As we move towards a future where multiple CPUs and dual cores become the norm, the need for a marginal techonology like hyper-threading decreases for a while. As multi-processor machines become more and more common, more and more programs will be written to take advantage of multiple processors. We might very well come again upon the scenario of a long-running computationally-intensive programming pegging all of the CPUs on the system, and we’re back where we started in the single-threaded era.

We need systems with dedicated, marginal processing capability for high-priority user-experience tasks. It must be a cooperation between the operating system and the CPU to provide this CPU time only to operations that would dramatically affect the user experience. While it might be possible to enumerate all of the various types of operations that might be considered appropriate for such CPU time, such as all paint messages or somesuch, a better approach is to allow programmers to set a USER_EXPERIENCE flag on a thread, and allow that thread access to the extra resources. A good scheduler could even look for threads that aren’t marked appropriatley and give them time based on heuristics applied to a thread’s observed behavior.
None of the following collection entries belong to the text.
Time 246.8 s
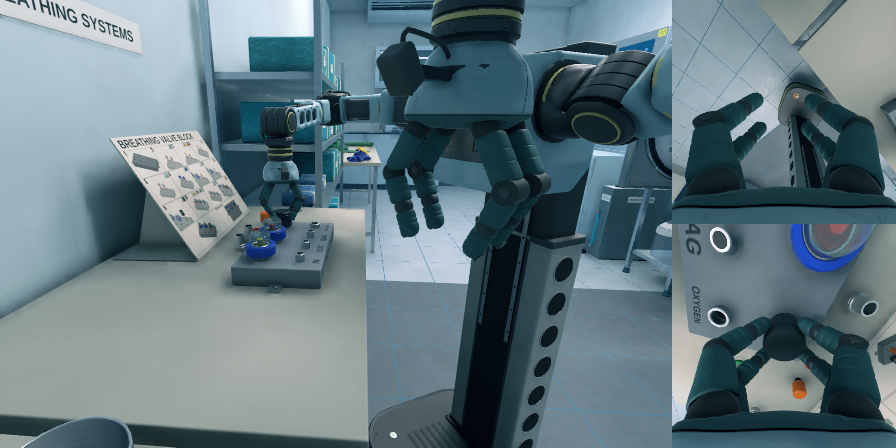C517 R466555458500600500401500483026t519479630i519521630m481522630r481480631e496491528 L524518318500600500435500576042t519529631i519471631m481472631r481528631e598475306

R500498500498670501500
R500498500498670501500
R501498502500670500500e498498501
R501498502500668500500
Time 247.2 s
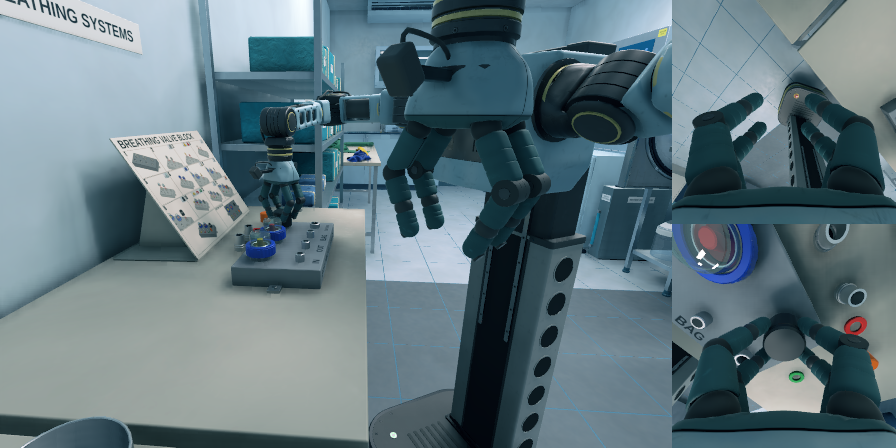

Access by a thread should be carefully monitored, and the USER_EXPERIENCE flag could be revoked by the kernel if it detected abuse, possibly with a penalty to future scheduling. However, abuse will be unlikely because the dedicated resources are dinky compared to the rest of the system, it won’t be worth a programmer’s time to figure out how to sneak in and use the extra 10% of the system’s resources, especially if the kernel penalizes processes caught red-handed.

And why should we care? Because user-experience is the single most important factor for a human’s satisfaction - and if we aren’t satisified with our machines, then why do we bother with them?